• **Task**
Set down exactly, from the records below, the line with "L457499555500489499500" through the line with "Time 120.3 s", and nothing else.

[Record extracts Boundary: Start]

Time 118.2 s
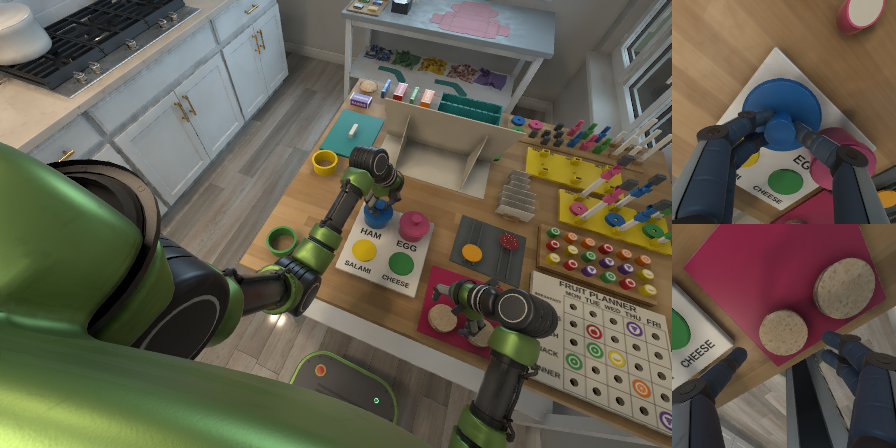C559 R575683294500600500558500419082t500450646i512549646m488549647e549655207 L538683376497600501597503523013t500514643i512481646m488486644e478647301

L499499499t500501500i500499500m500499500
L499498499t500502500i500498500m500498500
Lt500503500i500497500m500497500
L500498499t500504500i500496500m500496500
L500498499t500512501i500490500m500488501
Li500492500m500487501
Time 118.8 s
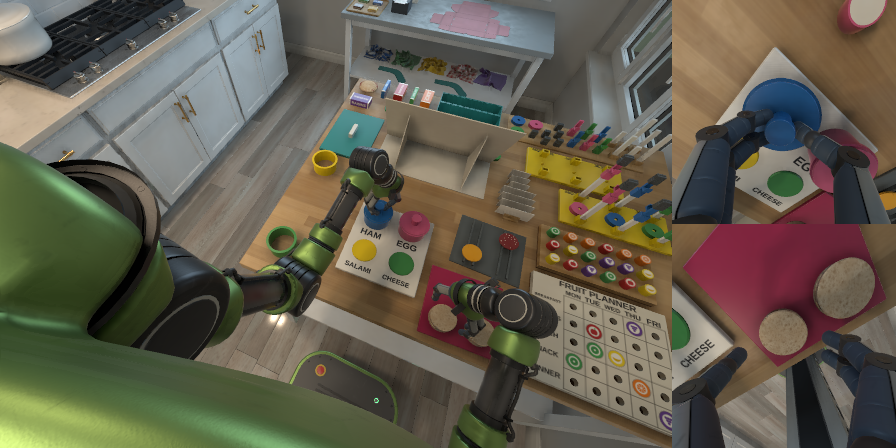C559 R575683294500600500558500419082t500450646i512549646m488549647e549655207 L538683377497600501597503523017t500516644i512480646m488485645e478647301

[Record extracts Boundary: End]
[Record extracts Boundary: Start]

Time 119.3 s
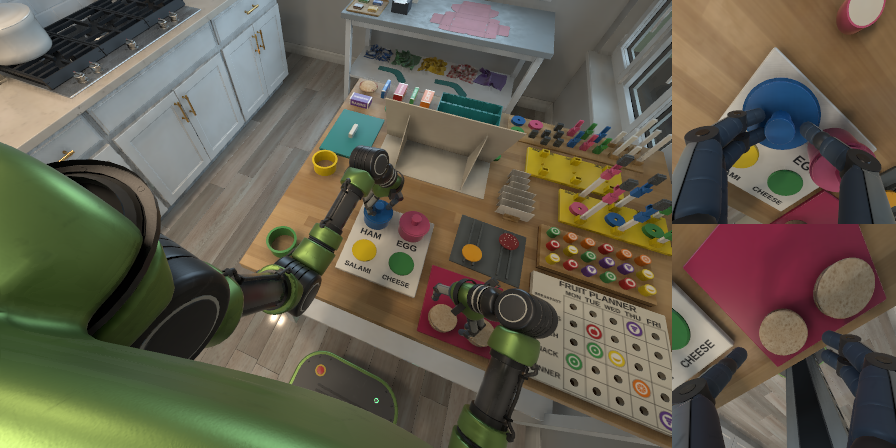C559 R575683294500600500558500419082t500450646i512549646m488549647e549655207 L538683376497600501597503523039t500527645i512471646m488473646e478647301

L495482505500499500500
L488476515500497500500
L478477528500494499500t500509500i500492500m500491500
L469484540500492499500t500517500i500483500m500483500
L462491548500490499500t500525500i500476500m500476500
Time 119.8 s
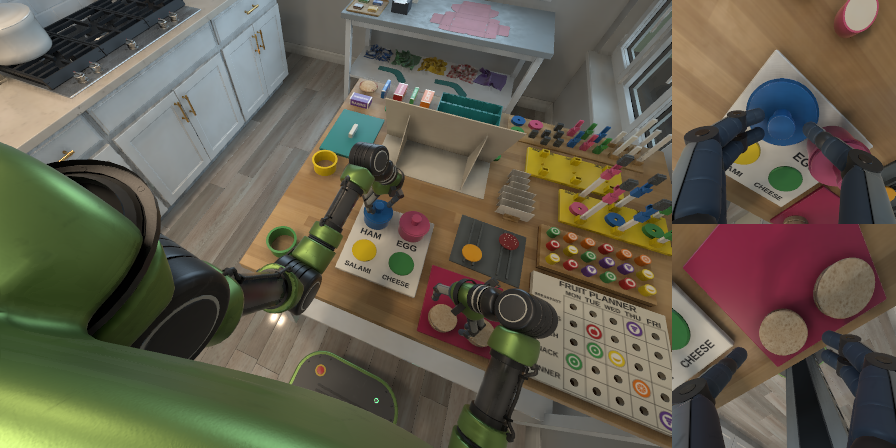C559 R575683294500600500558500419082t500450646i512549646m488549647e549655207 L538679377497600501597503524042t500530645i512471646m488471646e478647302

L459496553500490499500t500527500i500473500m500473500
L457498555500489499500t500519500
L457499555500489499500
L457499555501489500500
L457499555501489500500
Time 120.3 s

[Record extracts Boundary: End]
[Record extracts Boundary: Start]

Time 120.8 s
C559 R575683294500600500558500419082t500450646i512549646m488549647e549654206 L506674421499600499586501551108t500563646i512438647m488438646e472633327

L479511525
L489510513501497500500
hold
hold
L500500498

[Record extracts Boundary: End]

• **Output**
L457499555500489499500
L457499555501489500500
L457499555501489500500
Time 120.3 s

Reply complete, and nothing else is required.